Les journaux de Poznań, qui ont le mieux décrit la progression de l’épidémie, parlent peu des autres villes. Néanmoins, ils mentionnent la présence de la maladie en Sicile, en Grèce, à New York, d’où elle s’étend sur tout le territoire.

En février, l’épidémie semble reculer, et en mars, il semble qu’elle ait pratiquement fini de sévir.

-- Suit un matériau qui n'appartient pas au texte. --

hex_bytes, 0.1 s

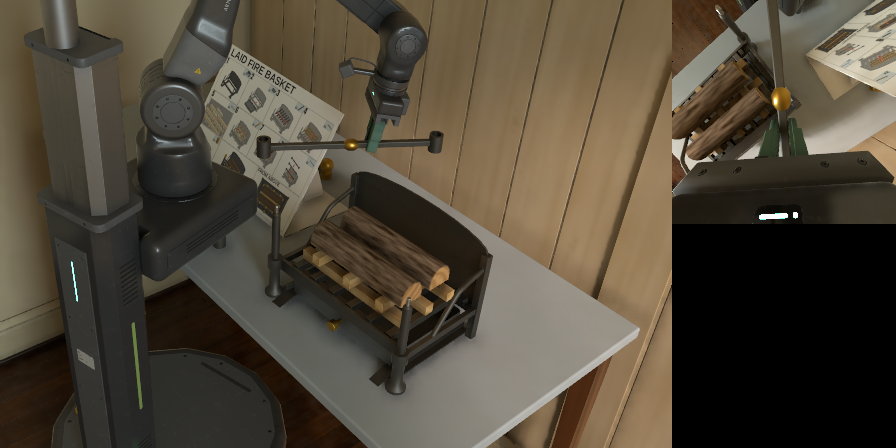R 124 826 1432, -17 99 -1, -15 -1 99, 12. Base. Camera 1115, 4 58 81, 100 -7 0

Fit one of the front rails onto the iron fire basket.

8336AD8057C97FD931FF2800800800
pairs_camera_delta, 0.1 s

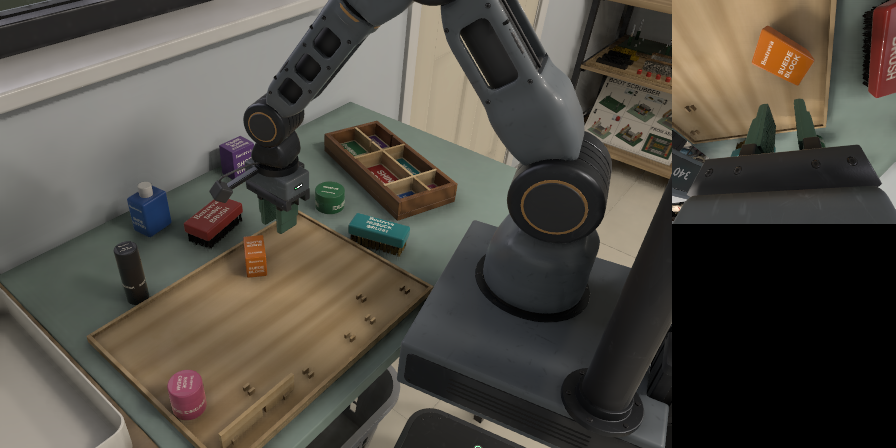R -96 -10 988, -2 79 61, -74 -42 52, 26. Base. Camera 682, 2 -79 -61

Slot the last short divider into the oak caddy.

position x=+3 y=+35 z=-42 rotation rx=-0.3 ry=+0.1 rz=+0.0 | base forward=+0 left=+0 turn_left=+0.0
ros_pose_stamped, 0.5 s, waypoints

Sur le plan clinique, on a surtout observé :

  • Maladie plus contagieuse que la grippe,
  • Doigts gonflés en début de maladie (vascularite ? c’est-à-dire inflammation des parois des vaisseaux), thromboses et embolies pulmonaires,
  • Atteintes sévères plus fréquentes chez l’homme,
  • Atteintes rénales et digestives,
  • Mortalité plus élevée chez les personnes âgées (notion de comorbidité inconnue),
  • Récidives rapides chez 15% des patients (ce qui reste exceptionnel semble-t-il pour le Covid 19),
  • Perte de goût et d’odorat,
  • Manifestations neurologiques anormalement élevées pour une grippe, faisant dire au Pr Pierre Potain (connu pour ses travaux sur la pression artérielle) que cette grippe n’est pas la grippe

Nul ne peut affirmer que la pandémie née en 1889 était une pandémie de coronavirus plutôt que de grippe, malgré que la rapidité de propagation, suggérant une très faible immunité de la population, y compris chez les personnes qui avaient connu les dernières épidémies importantes de la décennie 1840. À cela s’ajoute surtout une série de symptômes décrits ci-dessus, dont certains, comme les problèmes neurologiques, dont la perte de goût et d’odorat, et les problèmes vasculaires. Des symptômes qui sont à rapprocher de symptômes observés lors de la pandémie actuelle de Covid-19. 
Un regain d’attention sur la grippe russe se reflète d’ailleurs dans la littérature scientifique de cette dernière année, pour essayer de mieux comprendre cette pandémie qui a débuté en 1889, malheureusement en l’absence d’éléments matériels, pour tenter de confirmer ou d’infirmer qu’il s’agissait bien d’une première pandémie à coronavirus, et le cas échéant, d’en tirer des leçons.Il n’est d’ailleurs pas exclu que deux pathogènes nouveaux aient circulé en même temps, ou que la grippe A(H3N8) ait été responsables des épisodes de grippe qui ont immédiatement suivi. Il est vraisemblable qu’on ne puisse apporter de réponse définitive dans un avenir proche.